Published August 31, 2012
Smart car shoppers know the exact amount they can spend on buying a car, but once the negotiation is over, the deal can get sometimes more expensive. That's when the dealer tells you what car loan interest rate you can get. A better approach is to get your own car financing, and get it in advance if possible. Now that credit is loosening up, so-called blank-check car loans are available from an increasing number of lenders.
Similar to preapproval for a home loan, blank-check car loans give car shoppers an approval for a car loan up to a specific amount. In some cases, the car shopper is literally given a blank check he can write to his dealer for the car purchase. In other cases, the car shopper simply receives approval up to a certain amount. The actual loan paperwork is created once he or she decides on a specific car to buy.
This method removes much of the hassle from the buying process, since financing is set before the car shopper sets foot in the dealership. Still, there are a few things to watch for to ensure you get the best deal.
Know your credit score and your top car choices before you apply. As with any car loan, the higher your credit score, the better interest rate you'll receive. To get a blank-check auto loan with a competitive interest rate, you'll need to have at least decent credit. There are companies that will offer these types of loans to car buyers with poor credit, but be prepared for high interest rates. In general, lenders won't give a blank-check auto loan to anyone buying a motorcycle, commercial vehicle or recreational vehicle, so you need to shop for a passenger car, pickup or SUV.
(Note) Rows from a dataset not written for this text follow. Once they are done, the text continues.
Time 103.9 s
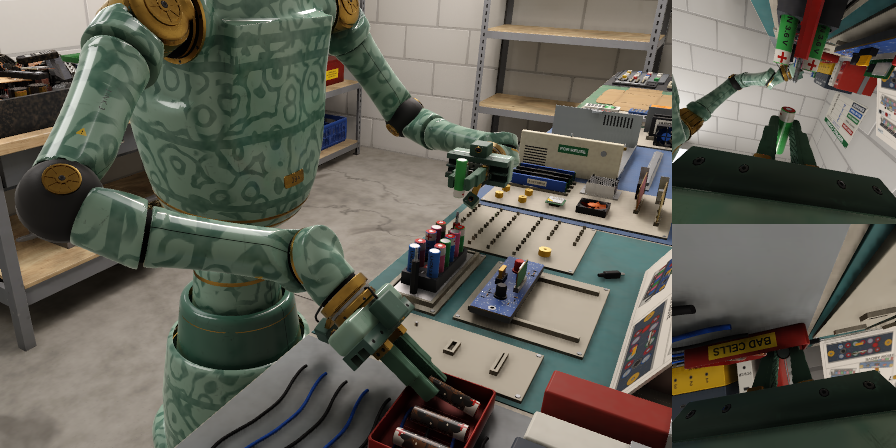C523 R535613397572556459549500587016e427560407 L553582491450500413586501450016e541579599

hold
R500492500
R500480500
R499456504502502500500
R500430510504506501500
Some lenders also will want to know what cars you are considering, so be prepared to provide them with a short list of the cars you like. It's common for a lender to have limits on the age and mileage of the car, such as less than 7 years old and less than 70,000 miles.
Consider the loan terms carefully. Most blank-check car loans are for a set interest rate, but some may offer variable interest rates. Be sure to fully understand the interest rate and length of the car loan as well as any penalties or fees associated with the loan before you proceed. Just because you are prearranging financing for your new car doesn't mean you should pay any less attention to whether the loan terms are competitive.
Don't tell the dealer you're preapproved. To get the best deal, negotiate the price of the car before discussing how you'll pay for it, whether you'll make a down payment and if there's a trade. That way, you can eliminate the possibility the dealer can use one part of the deal to increase overall revenue.
Once the car price has been negotiated and the deal moves to the finance and insurance office, the dealership will be aware of your preapproval status and possibly the maximum amount you can spend. If you've negotiated a sales price less than what you're approved for, be careful not to get talked into additional items, such as service contracts, antitheft systems or extended warranties, just because you can fit them within your budget.